Cette filière stratégique aura besoin de matières premières, aujourd’hui au cœur d’une vaste guerre économique. Pour l’une d’entre elles, la France pourrait bien avoir trouvé quelques marges de manœuvre. Le sous-sol alsacien renferme une quantité significative de lithium. Ce sont les sociétés Électricité de Strasbourg (ES), filiale d'EDF, et Fonroche Géothermie, qui révèlent cette découverte, dans le cadre d’explorations du sous-sol en vue d’exploitation géothermique profonde.
La présence de lithium est identifiée depuis longtemps, mais les deux énergéticiens ont mesuré dans les eaux chaudes puisées en profondeur une concentration régulière et élevé, de 180 à 200 mg par litre. "Les analyses dans les eaux extraites des puits de forage confirment la présence de lithium en qualité et quantité très prometteuse permettant d'envisager la production annuelle de quelque 1 500 tonnes de lithium", indique Fonroche dans un communiqué.
Du lithium propre
Cela représente 10 % des besoins actuels de l’industrie française, moyennant la construction de sites d’extraction et d’une raffinerie. L'énergéticien compte implanter en 2021 un "démonstrateur", afin de confirmer ces résultats. Ces essais sont menés par le groupe minier Eramet dans le cadre d'un consortium avec ES, BASF et PSA, explique Bernard Kempf, directeur du développement d’ES.
La production à échelle "industrielle" pourrait ensuite être "espérée en 2025", a-t-il ajouté. "Notre devoir est de rester prudents, le chemin est encore long", nuance-t-il.

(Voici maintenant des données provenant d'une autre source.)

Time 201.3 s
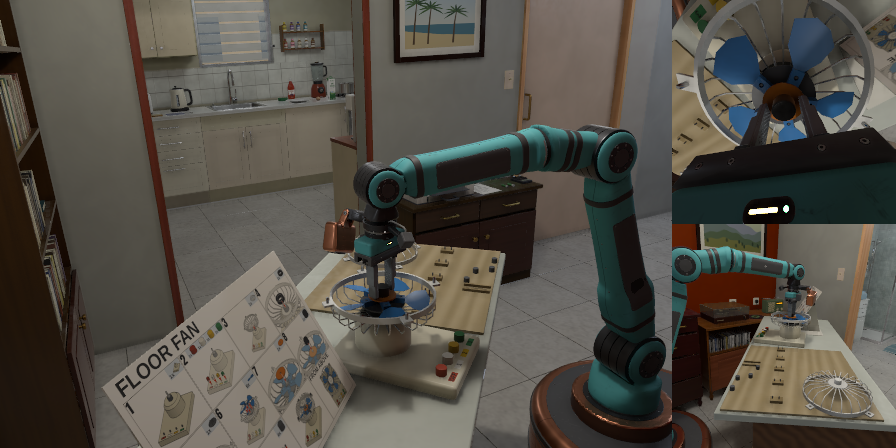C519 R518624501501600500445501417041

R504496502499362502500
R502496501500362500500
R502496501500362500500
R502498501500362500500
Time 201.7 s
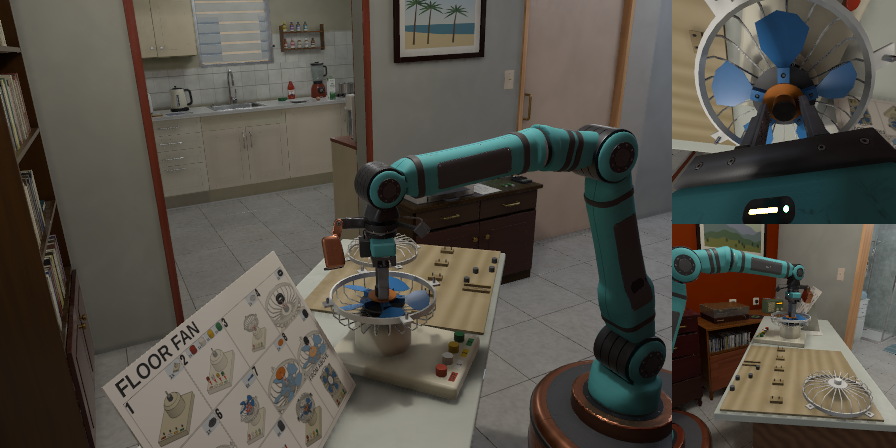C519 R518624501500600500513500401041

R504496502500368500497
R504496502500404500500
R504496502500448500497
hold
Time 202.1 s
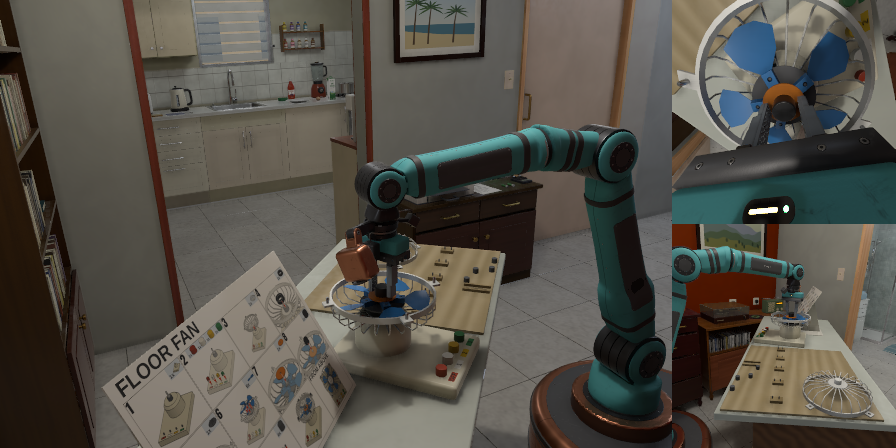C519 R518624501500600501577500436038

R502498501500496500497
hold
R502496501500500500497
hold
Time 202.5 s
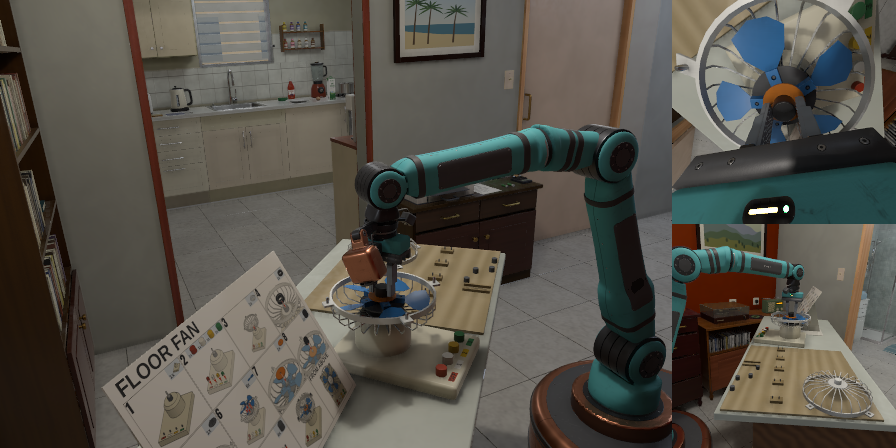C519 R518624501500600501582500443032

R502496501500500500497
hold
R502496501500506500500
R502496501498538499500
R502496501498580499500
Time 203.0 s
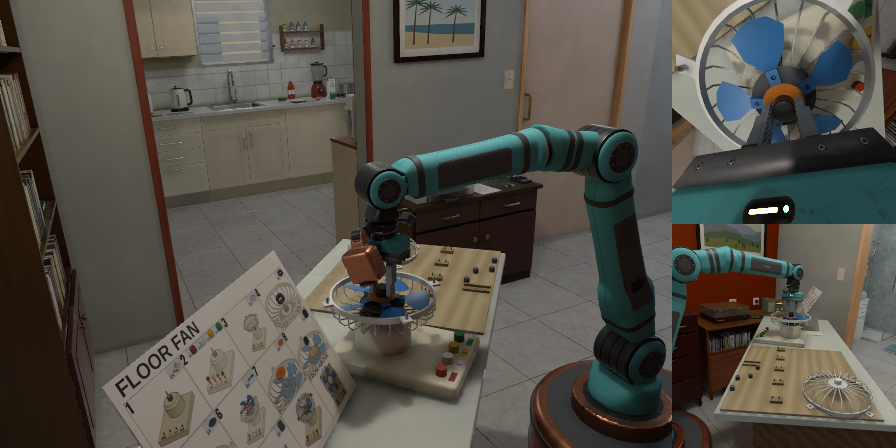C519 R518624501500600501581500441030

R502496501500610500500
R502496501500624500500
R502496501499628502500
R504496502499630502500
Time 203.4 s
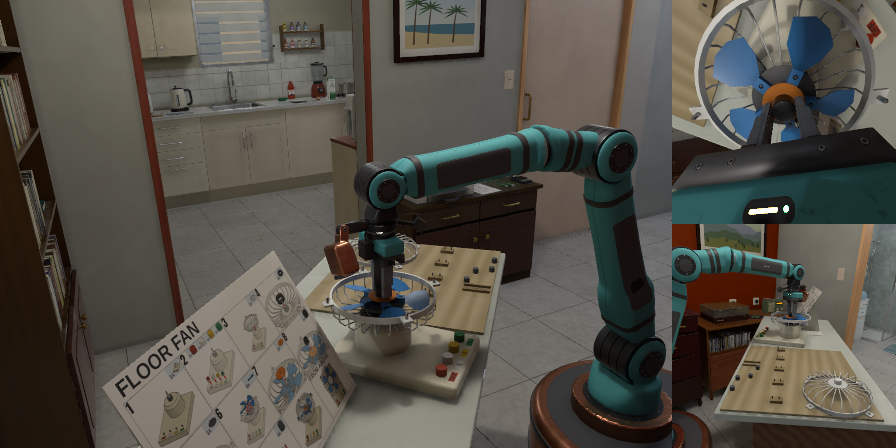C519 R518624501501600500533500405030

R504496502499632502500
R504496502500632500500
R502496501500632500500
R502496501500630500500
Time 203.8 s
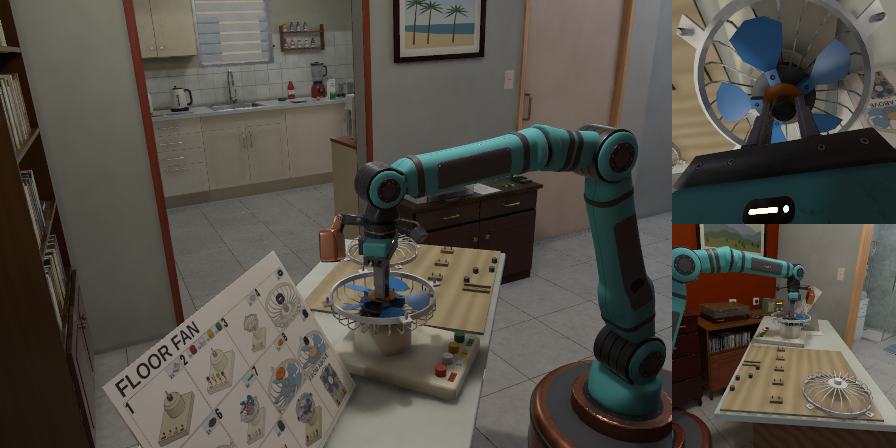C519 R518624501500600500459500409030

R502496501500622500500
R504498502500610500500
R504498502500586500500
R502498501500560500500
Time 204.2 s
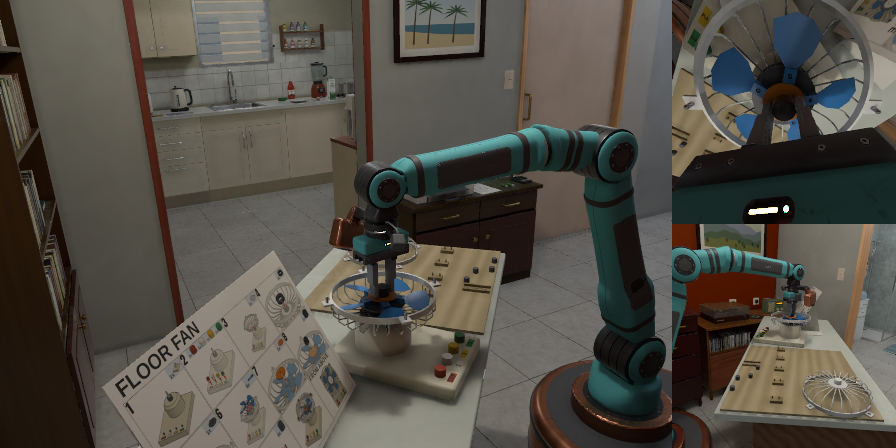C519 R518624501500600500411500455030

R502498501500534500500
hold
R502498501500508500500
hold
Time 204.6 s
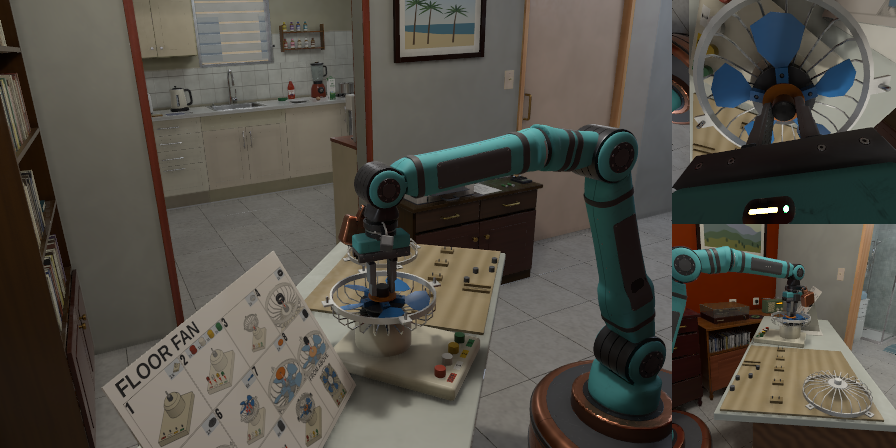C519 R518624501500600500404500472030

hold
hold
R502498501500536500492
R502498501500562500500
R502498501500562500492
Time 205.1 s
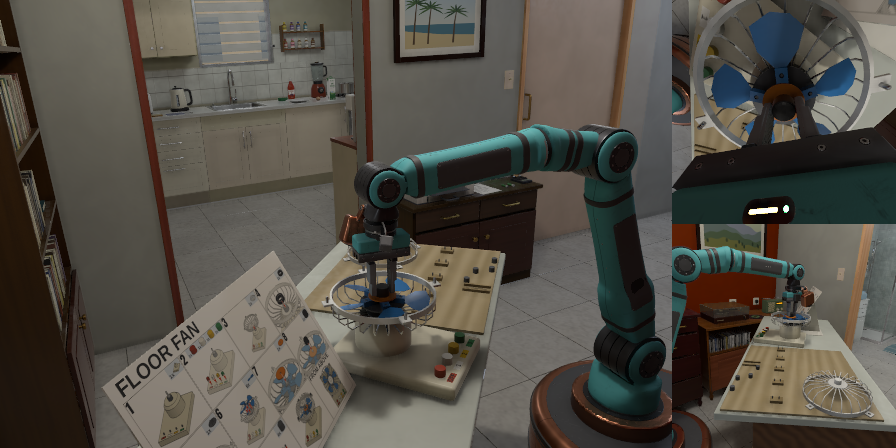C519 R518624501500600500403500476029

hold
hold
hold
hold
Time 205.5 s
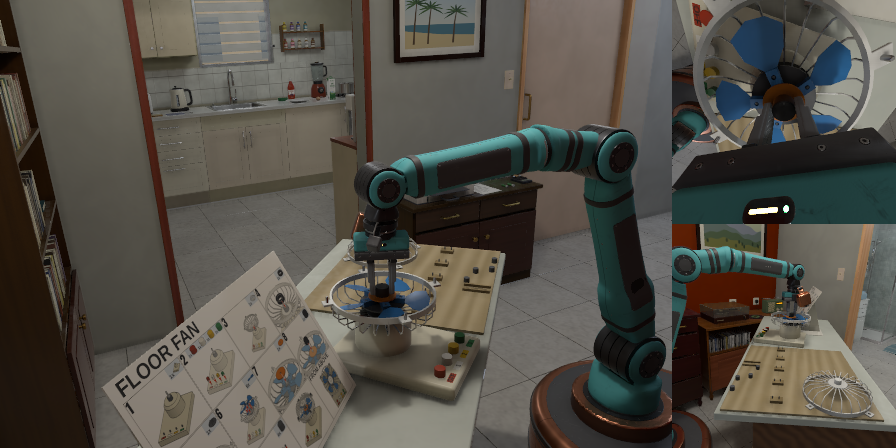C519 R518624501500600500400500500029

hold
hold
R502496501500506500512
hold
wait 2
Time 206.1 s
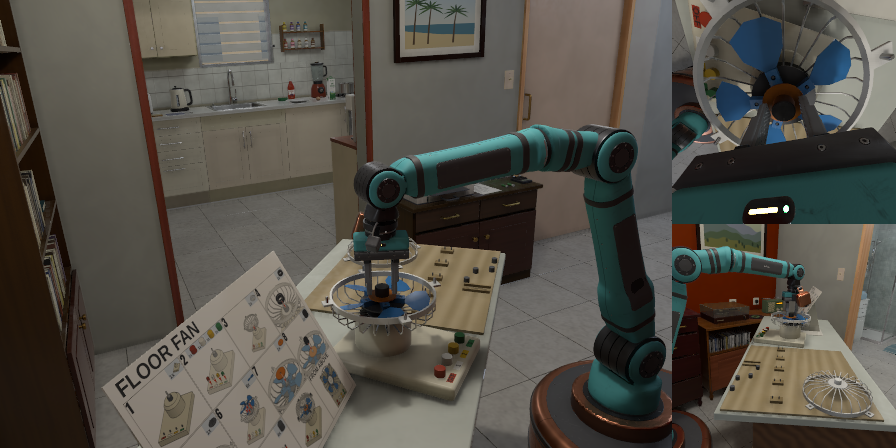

Et d’ajouter que la technique d'extraction en Alsace aurait un "très faible impact environnemental" permettant de produire un "lithium propre". Car ce sera bien là un enjeu clé pour les industriels.
Vulnérabilités françaises
Quand bien même ils prouveraient la faisabilité technique de l’exploitation, la France se heurte à des fortes oppositions locales pour l’exploitation de matières premières sur son territoire. Par exemple, en Ariège, une mine de Tungstène à Salau vient de voir son permis de recherche annulé par un tribunal. En Guyane, le projet Montagne d'or a été annulé par le gouvernement. Auparavant, l'exploration du gaz de schiste en France avait entraîné des levées de boucliers sur tout le territoire. La réforme du code minier, censé encadrer ces activités, est en souffrance depuis des années, tant le sujet est sensible.
Mais la France doit trouver des solutions pour tous ces matériaux stratégiques de la transition énergétique et numérique. En 2018, une étude du BRGM, de McKinsey et de CRU Consulting mettait en avant une vulnérabilité du pays à six matériaux : cobalt, tungstène, étain, dysprosium, néodyme, praséodyme. Face à ce risque, le CESE appelait le gouvernement à favoriser le recyclage, mais aussi à relancer l’exploration du sous-sol. De son côté, le cabinet Alcimed propose la création de fonds d’investissement publics ou privés pour prendre des parts dans des actifs miniers à l’étranger. La Chine et les États-Unis ont déjà créé de tels dispositifs.